A strength is that the authors elucidated stark contrasts between lung cancer and heart failure patients. Their underlying methodology to recruit 20 patients from each group was well-documented and contributed to these findings. Ethical concerns were admirably addressed with approval and informed consent at multiple levels, including written consent before each quarterly interview. Occasionally, the authors distilled the interviews into generalizations, such as heart failure patients being less spiritually fulfilled due in part to not knowing when they will die, unlike terminal lung cancer patients. Fortunately, these generalizations were backed up with thick description of themes derived from patient and carer quotes. In particular, interviewing many participants simultaneously with their carers revealed that carers may be harsh—for example: “I think he probably needs a gun”… [carer turns toward patient] … “if you were a horse, they would shoot you” (p. 43) was shocking. It would have been nice to see more from these informal, primarily family or spouse carers on what patients were like before their diagnosis, which health professionals would not typically know firsthand. Nonetheless, a big strength of this article is simply that this is a difficult and sensitive population to gain access to.

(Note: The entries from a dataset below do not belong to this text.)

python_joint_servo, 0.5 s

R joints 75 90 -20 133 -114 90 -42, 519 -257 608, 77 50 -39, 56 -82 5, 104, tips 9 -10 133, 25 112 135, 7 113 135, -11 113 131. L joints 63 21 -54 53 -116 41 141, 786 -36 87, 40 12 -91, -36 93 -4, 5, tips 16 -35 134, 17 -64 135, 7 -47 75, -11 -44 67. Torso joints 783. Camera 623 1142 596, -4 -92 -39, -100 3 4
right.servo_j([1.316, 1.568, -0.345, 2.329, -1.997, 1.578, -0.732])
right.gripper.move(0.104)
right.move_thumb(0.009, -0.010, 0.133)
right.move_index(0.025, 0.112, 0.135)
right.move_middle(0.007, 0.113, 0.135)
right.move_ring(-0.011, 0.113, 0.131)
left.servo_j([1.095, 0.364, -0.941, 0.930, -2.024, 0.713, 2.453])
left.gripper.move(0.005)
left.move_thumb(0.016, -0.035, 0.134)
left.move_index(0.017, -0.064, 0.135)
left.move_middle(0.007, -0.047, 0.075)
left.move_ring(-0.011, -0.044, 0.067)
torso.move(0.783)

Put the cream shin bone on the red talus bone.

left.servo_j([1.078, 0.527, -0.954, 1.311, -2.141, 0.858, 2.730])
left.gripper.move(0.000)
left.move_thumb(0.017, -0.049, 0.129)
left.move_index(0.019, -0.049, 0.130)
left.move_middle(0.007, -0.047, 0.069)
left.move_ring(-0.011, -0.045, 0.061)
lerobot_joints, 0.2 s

Contribution to My Understanding

This article helped me understand that qualitative research can be combined with quasi-experimental grouping. Here, the groups were terminal lung cancer and heart failure patients. Today, I talked with my doctoral adviser about dissertation designs in financial education—my area of interest. He suggested developing a training program with pre- and post-questionnaires to different populations—or, alternately, simple survey research—for instance, tax-advantaged investing could be surveyed and/or taught to low-, mid-, and high-income participants. The underlying thread of studying different groups is similar. This article had good examples of theory-guided thematic analysis, semi-structured interviewing techniques (see “useful prompts”; p. 40), and comparison and contrast of two groups (i.e., lung and heart patients). Although my research will mainly be quantitative, many principles remain the same (e.g., use of theory and avoiding loaded prompts). In particular, the “intermingling” of hope and despair (p. 42) among terminal patients may also be seen among the financially challenged, although less acutely. Finally, the authors drew on their connections, expertise and social acumen to gain access to this population. Because finance is a sensitive topic, there are parallels with my research interests.